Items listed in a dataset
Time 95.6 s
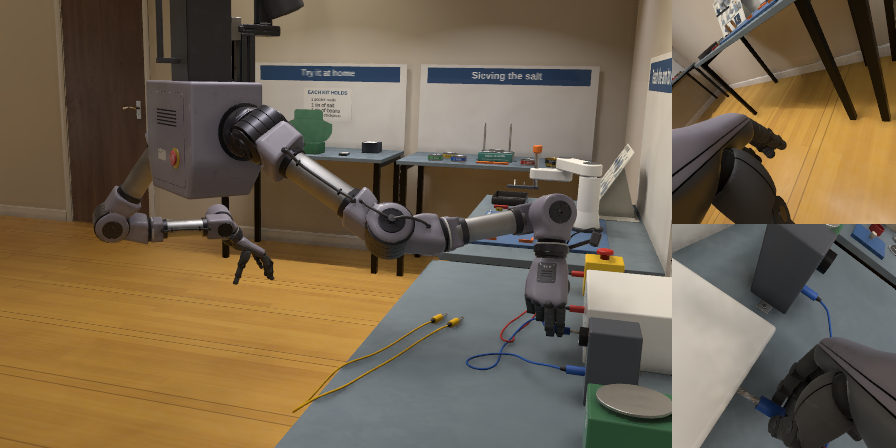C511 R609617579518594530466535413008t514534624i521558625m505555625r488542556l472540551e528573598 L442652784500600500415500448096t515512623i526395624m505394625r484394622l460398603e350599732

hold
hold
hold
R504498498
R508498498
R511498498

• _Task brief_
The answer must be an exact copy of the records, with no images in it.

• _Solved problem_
Time 95.6 s
C511 R609617579518594530466535413008t514534624i521558625m505555625r488542556l472540551e528573598 L442652784500600500415500448096t515512623i526395624m505394625r484394622l460398603e350599732

hold
hold
hold
R504498498
R508498498
R511498498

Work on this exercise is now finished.